Faster clocks can be generated using a device called a phased lock loop (PLL). PLLs are not synthesizeable in verilog, but generally there is a way to instantiate a dedicated PLL component on the FPGA you are using. Actually, I take that back, you can certainly make a digital PLL in verilog, but you can only use it to generate signals lower than the clock frequency. A PLL contains a voltage controlled oscillator, one or more frequency dividers, a phase comparator, and some control circuitry. The output of the VCO is divided down and phase compared with the input frequency. The VCO control voltage is adjusted until the divided down VCO output precisely matches the frequency and phase of the reference signal. If you set the divider to 5 and use 50 MHz for the reference frequency, the PLL will generate a 250 MHz signal that is precisely phase locked to the 50 MHz reference. There are several reasons for doing this. Using a PLL allows generation of multiple clocks so different logic can be run at different speeds e.g. for specific peripheral interfaces or for slow, complex combinatorial logic. It also can allow the device to control its own clock frequency to save power.

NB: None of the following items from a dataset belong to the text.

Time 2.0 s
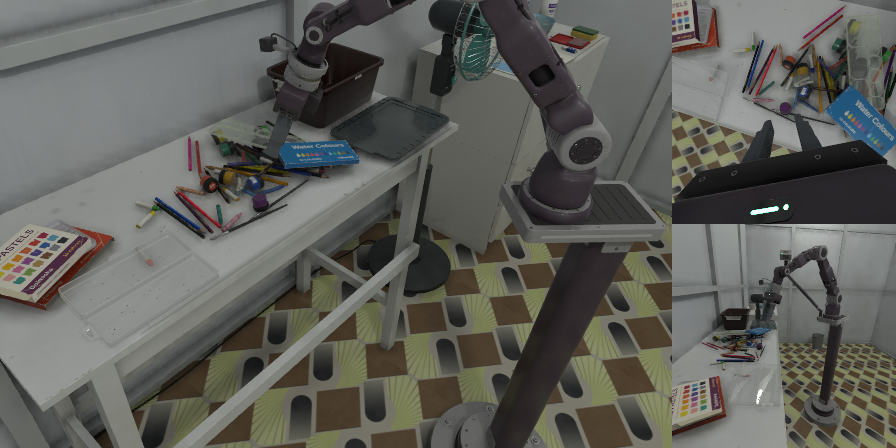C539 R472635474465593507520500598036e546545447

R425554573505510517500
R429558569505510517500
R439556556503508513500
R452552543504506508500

Blocking statements inside of always blocks will generate combinatorial logic. Again, this logic will generally always be 'executed' regarless of the clock because it defines actual logic gates. It can be beneficial to use a few temporary variables, but care must be taken to ensure that there isn't so much extra logic that the timing requirements are not met.
Best Answer
When you assign to a register in an edge-sensitive always block, you're defining a flip-flop. FPGAs do not have flip-flops that can trigger on both edges of a clock.
In order to do what you want, you are going to need to have two separate always blocks, one for each edge of the clock, and then figure out a way to combine the outputs of the two blocks without creating glitches.
For example, one always block could contain your programmable divider. Design it so that the output duty cycle is less than 50% when given an odd number. Use the second always block (on the other clock edge) to delay the output of the first block by 1/2 clock, then OR the two outputs together. Disable the output of the second block for even divider values.